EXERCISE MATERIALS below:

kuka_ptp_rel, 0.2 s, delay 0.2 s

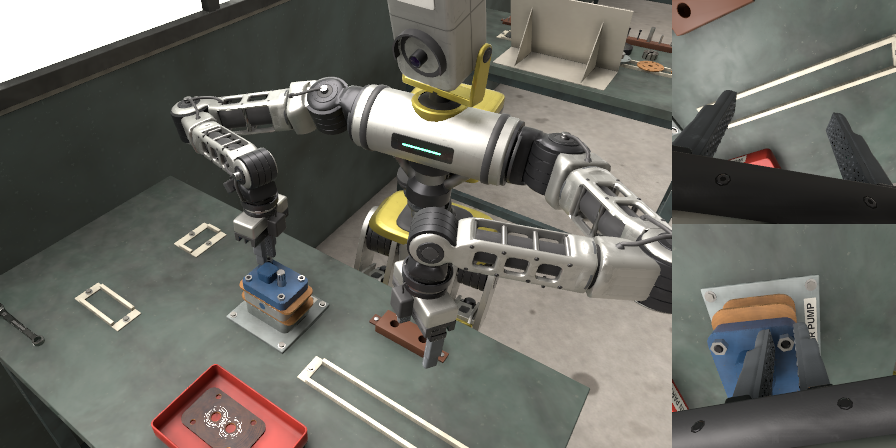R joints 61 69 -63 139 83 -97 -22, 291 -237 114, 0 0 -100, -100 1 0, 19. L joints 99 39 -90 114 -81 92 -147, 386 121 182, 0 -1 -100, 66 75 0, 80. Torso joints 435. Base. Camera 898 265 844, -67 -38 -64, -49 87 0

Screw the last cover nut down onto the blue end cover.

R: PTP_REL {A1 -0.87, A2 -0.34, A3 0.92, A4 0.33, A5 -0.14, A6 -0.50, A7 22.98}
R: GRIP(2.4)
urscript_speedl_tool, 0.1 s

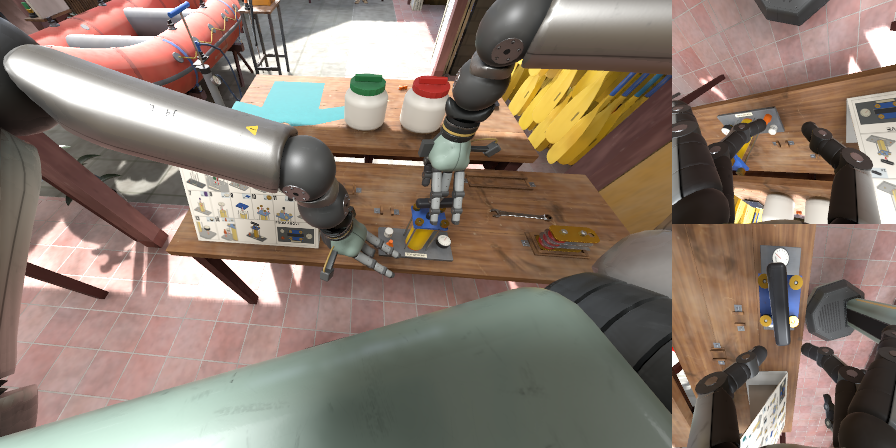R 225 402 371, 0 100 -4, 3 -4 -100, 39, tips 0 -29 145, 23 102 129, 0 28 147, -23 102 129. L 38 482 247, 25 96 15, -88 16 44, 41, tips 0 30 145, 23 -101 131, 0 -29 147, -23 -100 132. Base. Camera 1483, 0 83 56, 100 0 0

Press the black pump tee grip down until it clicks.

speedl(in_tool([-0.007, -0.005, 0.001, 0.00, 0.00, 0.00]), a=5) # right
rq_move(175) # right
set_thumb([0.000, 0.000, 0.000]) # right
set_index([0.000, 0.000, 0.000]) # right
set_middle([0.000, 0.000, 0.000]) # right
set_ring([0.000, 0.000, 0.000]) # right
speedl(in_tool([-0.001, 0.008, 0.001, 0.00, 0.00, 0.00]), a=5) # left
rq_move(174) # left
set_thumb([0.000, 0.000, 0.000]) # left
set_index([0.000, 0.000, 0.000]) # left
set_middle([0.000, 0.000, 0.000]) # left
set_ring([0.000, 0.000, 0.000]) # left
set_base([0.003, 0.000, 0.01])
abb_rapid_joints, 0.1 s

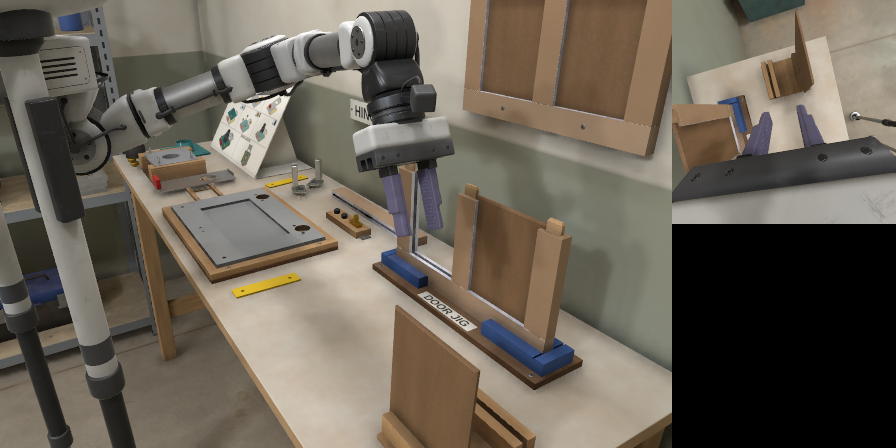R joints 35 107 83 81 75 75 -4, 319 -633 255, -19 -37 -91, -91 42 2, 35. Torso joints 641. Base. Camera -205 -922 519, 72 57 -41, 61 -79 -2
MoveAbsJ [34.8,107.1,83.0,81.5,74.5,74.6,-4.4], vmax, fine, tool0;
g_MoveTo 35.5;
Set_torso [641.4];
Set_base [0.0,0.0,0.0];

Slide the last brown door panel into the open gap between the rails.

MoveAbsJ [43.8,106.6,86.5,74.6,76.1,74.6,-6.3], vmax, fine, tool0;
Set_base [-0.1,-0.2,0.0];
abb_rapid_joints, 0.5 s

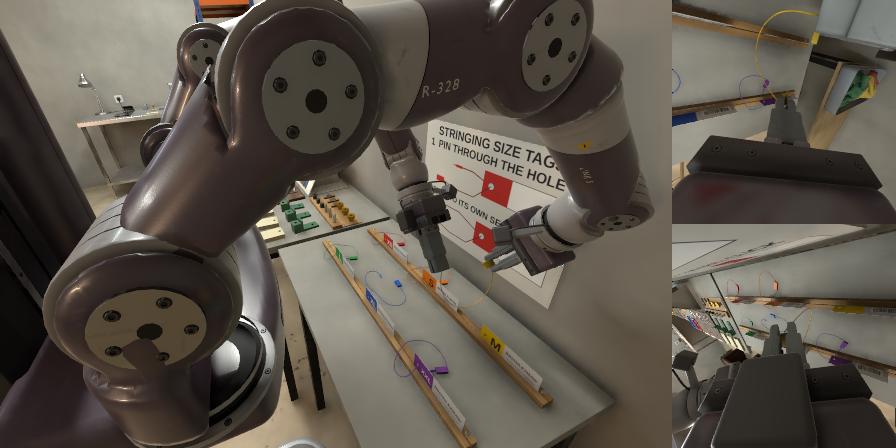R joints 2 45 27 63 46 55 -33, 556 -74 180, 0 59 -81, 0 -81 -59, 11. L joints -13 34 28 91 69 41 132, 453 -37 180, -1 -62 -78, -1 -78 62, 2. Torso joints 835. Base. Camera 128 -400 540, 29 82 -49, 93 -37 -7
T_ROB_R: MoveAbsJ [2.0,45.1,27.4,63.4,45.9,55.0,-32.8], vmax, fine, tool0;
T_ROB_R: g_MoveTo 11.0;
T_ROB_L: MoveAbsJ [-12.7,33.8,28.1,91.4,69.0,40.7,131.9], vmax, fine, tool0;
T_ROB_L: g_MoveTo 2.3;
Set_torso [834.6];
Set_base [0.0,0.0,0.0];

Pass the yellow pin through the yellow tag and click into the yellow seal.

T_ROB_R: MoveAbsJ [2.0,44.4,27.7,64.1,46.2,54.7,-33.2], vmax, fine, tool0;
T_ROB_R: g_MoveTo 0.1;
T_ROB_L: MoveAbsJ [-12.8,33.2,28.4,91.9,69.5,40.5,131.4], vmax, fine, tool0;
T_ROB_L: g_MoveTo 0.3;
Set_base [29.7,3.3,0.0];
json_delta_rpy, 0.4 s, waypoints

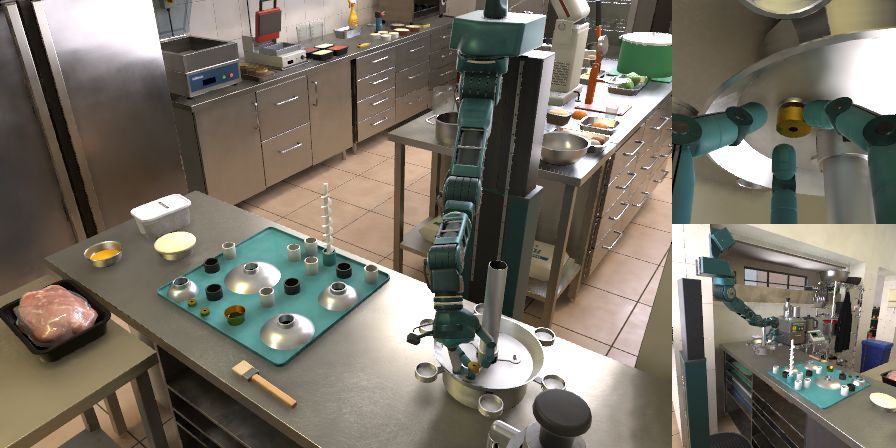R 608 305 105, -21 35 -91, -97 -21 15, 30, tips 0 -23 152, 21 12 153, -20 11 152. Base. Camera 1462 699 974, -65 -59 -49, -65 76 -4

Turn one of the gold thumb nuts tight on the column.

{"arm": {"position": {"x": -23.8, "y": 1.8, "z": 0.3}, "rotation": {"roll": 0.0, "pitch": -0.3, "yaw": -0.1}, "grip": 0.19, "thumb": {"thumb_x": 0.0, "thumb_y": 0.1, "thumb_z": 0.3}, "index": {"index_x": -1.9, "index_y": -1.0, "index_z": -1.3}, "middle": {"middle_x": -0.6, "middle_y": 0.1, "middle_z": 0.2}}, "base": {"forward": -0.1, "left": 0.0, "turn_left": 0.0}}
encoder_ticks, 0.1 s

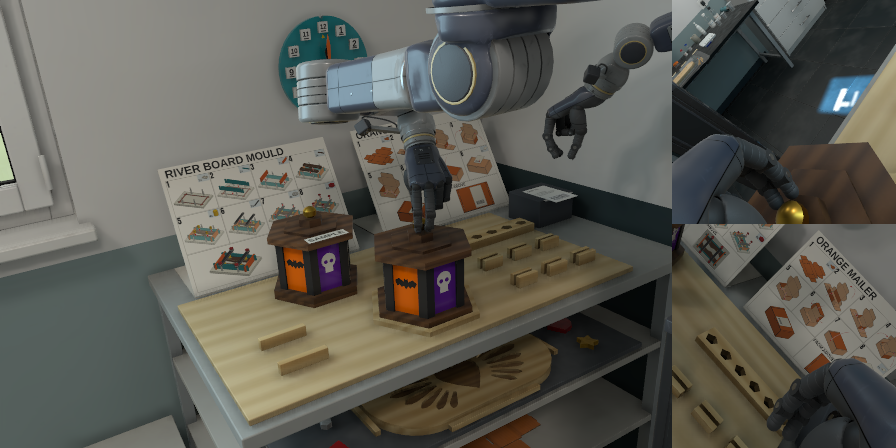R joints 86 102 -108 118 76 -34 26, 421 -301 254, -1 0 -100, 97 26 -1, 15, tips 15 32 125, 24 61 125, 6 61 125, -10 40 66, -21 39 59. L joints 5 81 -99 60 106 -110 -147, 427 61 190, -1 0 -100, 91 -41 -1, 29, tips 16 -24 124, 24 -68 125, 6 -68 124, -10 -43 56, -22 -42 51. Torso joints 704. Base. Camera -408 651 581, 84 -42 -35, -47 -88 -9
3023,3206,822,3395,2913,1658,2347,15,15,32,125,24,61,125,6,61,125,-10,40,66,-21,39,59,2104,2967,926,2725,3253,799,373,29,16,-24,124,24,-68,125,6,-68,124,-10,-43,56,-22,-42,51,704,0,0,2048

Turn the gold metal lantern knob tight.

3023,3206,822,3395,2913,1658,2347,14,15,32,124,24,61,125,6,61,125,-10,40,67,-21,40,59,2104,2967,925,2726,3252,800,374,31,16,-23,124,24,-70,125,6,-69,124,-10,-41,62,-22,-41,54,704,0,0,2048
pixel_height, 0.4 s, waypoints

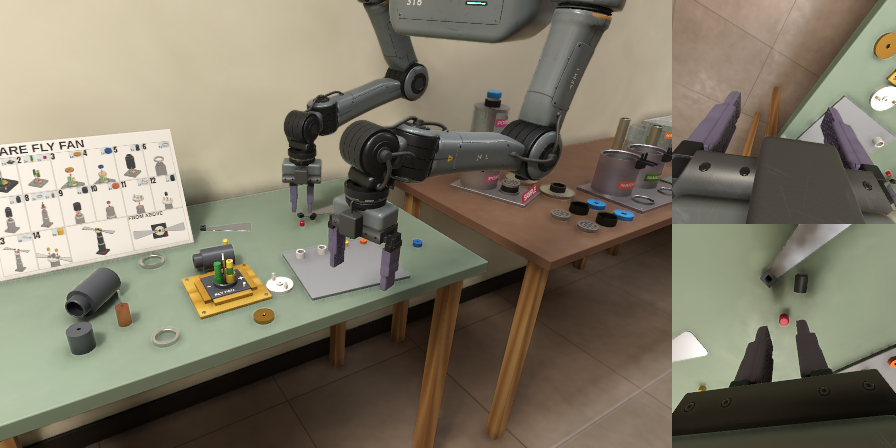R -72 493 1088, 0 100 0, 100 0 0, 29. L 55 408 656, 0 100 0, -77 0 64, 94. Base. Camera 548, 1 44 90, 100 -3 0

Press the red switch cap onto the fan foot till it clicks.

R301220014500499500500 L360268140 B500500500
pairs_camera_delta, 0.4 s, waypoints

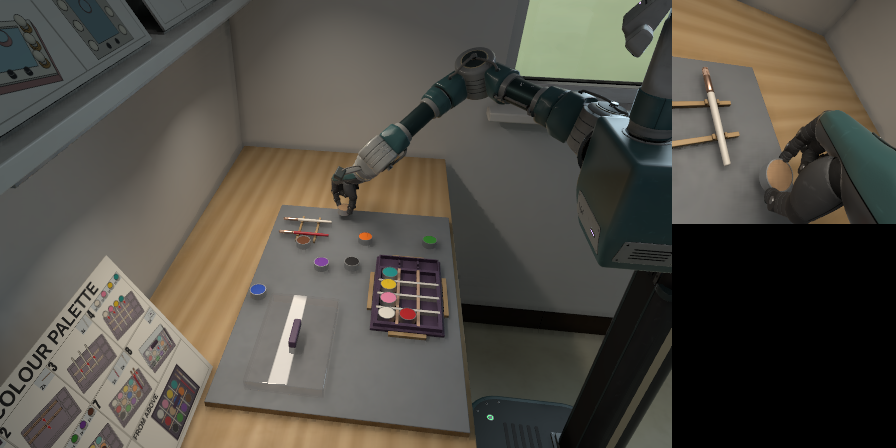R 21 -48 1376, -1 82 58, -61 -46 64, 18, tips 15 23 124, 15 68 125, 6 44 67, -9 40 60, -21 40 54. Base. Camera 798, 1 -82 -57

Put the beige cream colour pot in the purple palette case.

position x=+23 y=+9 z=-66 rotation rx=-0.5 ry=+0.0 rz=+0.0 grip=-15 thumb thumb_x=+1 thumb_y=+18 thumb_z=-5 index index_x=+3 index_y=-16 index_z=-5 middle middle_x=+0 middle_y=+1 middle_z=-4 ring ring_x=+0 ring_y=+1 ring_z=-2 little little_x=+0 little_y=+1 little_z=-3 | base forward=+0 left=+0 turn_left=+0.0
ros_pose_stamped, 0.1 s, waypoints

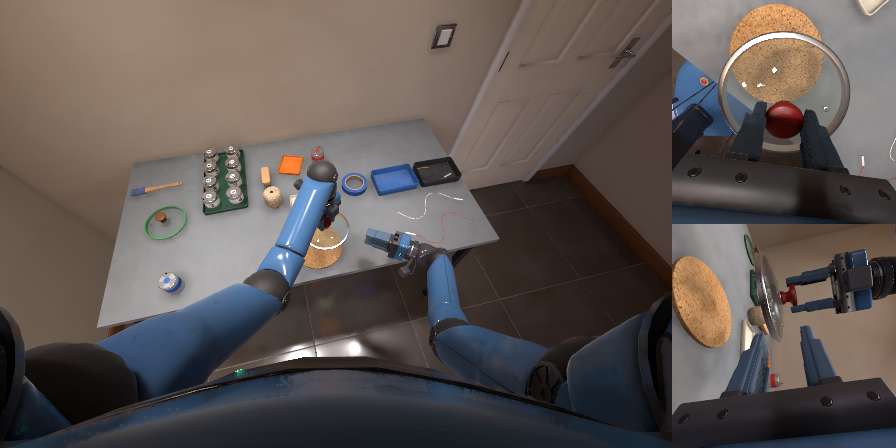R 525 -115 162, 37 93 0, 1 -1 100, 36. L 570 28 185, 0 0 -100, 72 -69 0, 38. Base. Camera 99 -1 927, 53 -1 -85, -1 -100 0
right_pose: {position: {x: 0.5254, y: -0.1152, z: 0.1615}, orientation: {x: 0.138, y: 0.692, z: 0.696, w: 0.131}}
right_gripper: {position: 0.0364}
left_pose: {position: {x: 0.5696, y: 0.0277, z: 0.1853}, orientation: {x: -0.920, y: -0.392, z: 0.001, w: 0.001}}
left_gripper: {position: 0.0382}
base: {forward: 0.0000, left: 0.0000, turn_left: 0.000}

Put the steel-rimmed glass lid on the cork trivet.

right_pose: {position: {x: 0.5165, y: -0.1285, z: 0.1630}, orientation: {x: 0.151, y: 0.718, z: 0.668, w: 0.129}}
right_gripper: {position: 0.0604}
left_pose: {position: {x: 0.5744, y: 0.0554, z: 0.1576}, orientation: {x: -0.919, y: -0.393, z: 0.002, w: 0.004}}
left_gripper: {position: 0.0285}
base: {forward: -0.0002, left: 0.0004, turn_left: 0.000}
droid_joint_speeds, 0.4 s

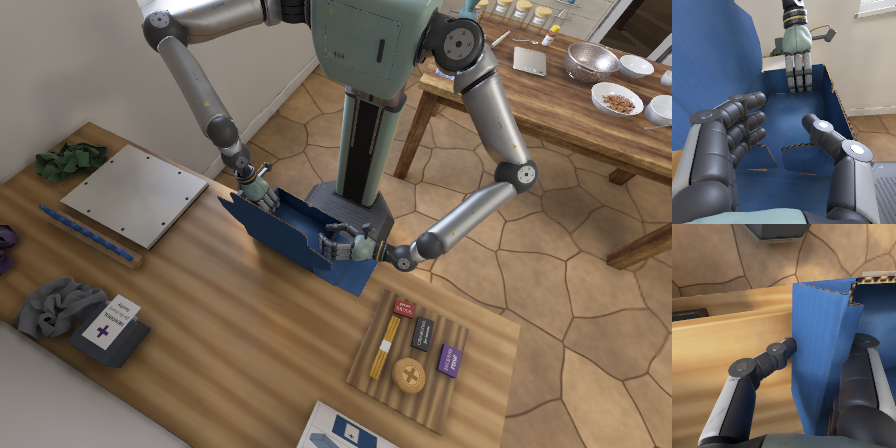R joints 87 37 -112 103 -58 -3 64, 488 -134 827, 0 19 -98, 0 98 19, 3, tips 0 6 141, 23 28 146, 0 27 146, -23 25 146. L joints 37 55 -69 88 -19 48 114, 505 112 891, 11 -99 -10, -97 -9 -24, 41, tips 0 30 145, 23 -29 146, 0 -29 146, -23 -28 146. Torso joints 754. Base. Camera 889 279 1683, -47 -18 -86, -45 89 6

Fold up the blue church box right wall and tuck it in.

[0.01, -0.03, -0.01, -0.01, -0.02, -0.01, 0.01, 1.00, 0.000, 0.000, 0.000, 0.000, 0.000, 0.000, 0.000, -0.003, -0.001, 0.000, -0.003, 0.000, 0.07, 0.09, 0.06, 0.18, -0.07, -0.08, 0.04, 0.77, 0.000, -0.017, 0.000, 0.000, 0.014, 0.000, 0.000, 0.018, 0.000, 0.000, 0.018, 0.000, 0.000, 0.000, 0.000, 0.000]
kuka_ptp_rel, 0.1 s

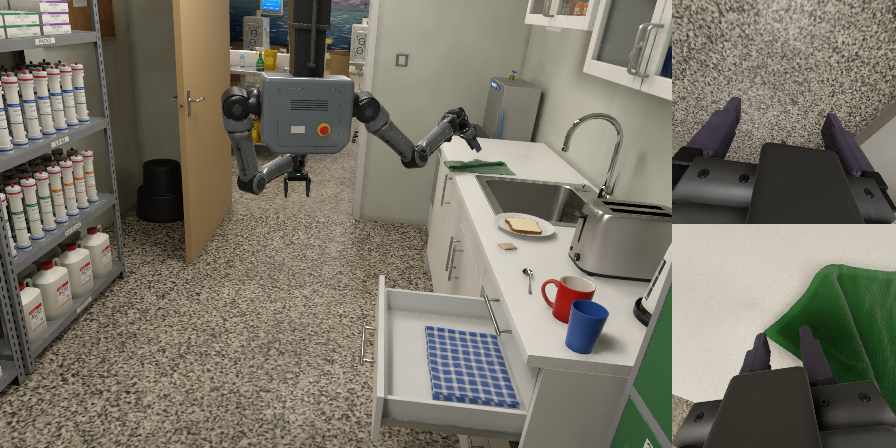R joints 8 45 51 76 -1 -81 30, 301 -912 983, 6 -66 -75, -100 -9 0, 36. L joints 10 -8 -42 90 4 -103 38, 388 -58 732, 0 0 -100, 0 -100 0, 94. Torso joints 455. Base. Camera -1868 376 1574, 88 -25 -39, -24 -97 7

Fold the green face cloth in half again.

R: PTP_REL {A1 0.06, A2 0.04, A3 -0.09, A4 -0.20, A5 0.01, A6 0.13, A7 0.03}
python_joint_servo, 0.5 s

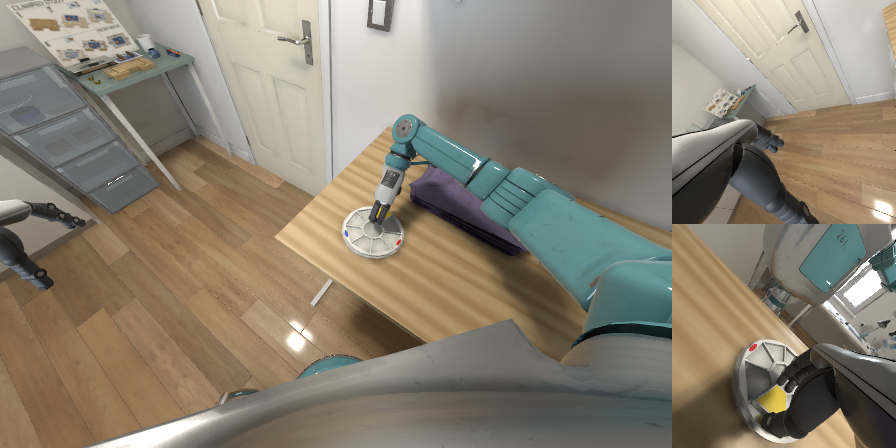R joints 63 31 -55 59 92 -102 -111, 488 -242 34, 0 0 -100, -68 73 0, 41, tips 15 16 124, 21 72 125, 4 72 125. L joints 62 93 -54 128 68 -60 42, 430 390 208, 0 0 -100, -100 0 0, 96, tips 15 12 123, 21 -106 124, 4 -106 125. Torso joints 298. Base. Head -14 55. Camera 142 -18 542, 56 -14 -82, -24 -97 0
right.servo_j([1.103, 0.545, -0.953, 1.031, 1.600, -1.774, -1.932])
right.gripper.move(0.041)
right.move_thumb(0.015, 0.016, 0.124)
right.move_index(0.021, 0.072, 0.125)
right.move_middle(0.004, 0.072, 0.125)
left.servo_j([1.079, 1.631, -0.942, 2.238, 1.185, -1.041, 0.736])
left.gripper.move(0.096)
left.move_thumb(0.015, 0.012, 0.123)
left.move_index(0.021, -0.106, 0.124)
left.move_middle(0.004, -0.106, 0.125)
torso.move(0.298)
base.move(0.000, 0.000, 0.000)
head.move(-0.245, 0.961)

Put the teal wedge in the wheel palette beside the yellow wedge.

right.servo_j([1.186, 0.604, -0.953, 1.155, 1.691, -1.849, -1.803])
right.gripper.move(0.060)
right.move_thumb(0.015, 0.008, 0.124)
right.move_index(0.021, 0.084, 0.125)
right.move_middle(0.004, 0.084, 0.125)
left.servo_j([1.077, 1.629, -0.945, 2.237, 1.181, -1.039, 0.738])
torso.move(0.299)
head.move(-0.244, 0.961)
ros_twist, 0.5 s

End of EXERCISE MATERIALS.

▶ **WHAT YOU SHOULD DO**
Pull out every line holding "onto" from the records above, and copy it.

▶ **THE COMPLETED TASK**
Screw the last cover nut down onto the blue end cover.
Press the red switch cap onto the fan foot till it clicks.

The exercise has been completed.